A few minutes later, she stood at the start of the aisle next to him, no baby in her arms to supply any sort of distance between the burly bar owner and herself. She gripped the paper-towel-roll handle of the ribbon-and-bow bouquet she’d crafted for Franci at the wedding shower. The thin cardboard crumpled.
Matias held out his elbow, something flickering in his gaze to which she didn’t want to get near.
Or that’s exactly what I want.
If she was being honest with herself, she had for a long time, ever since the first anniversary of her fiancé leaving Oyster Island to join a mainland brewing empire. Her ex had walked out right before their wedding rehearsal. Deserting Matias, too, and the plans he and Lawson had been about to implement for a brewery of their own.
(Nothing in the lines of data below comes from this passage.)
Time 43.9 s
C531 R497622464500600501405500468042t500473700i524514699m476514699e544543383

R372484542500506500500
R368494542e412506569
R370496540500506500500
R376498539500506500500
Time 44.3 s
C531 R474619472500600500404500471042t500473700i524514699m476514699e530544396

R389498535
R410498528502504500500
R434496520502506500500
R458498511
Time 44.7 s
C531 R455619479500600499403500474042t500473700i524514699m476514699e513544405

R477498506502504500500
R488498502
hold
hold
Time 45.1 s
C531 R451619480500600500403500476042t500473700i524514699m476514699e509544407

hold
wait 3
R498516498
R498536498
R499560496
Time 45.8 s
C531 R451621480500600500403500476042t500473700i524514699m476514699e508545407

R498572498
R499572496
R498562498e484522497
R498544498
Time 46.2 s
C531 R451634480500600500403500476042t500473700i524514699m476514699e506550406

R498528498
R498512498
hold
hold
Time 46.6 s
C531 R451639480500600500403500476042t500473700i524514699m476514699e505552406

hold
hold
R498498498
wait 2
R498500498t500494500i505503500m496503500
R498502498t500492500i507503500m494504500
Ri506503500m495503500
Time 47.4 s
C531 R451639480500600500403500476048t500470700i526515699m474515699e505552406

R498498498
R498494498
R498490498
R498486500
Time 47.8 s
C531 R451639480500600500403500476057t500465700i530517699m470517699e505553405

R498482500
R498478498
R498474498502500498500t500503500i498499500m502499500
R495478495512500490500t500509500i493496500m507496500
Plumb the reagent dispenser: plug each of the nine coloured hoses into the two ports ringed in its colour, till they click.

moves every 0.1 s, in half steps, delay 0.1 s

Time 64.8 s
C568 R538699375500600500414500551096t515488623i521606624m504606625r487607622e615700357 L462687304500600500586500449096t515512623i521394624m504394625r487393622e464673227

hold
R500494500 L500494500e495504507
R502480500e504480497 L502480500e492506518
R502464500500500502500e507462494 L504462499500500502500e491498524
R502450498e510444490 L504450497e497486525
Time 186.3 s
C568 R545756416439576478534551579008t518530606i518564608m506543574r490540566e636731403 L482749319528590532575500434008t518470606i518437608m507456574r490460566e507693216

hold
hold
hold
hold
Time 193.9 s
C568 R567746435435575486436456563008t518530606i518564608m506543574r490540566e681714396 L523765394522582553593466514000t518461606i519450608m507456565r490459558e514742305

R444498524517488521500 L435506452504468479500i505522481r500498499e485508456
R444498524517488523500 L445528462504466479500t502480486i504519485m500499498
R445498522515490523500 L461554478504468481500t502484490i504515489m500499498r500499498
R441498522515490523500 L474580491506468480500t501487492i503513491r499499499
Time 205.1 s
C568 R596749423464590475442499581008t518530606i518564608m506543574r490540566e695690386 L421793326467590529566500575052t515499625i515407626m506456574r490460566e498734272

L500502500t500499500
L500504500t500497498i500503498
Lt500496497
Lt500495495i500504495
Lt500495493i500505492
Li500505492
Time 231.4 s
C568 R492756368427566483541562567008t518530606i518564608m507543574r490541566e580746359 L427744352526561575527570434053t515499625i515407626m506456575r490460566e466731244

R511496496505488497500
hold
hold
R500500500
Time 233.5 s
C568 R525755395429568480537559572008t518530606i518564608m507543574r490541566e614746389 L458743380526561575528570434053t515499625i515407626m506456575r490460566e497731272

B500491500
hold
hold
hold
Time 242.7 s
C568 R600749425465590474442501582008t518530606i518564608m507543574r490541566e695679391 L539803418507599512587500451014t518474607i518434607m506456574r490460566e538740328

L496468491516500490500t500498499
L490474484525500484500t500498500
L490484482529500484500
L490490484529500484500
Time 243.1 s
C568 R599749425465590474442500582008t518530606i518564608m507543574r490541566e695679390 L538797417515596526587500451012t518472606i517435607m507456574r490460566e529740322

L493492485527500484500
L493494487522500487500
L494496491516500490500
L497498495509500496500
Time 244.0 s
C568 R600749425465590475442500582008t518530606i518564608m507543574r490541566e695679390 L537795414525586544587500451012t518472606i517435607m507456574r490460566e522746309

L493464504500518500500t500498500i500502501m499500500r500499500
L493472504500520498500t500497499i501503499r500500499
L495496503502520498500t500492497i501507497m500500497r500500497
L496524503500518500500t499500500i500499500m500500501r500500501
Exactly a year later, she’d been sitting at Matias’s bar, pretending her drink was celebratory.
Matias had known the truth, damn him.
In that ill-considered moment when she and Matias had comforted each other over their lingering grief and upset, things had gone too far. The following year, too.
And the year after that.
Tradition. An odd one. But once a year never hurt anyone.
There were people you had relationships with and people you had flings with, and thanks to his love-’em-and-leave-’em tendencies and being one of her brother’s best friends, Matias was neither. He was...a habit.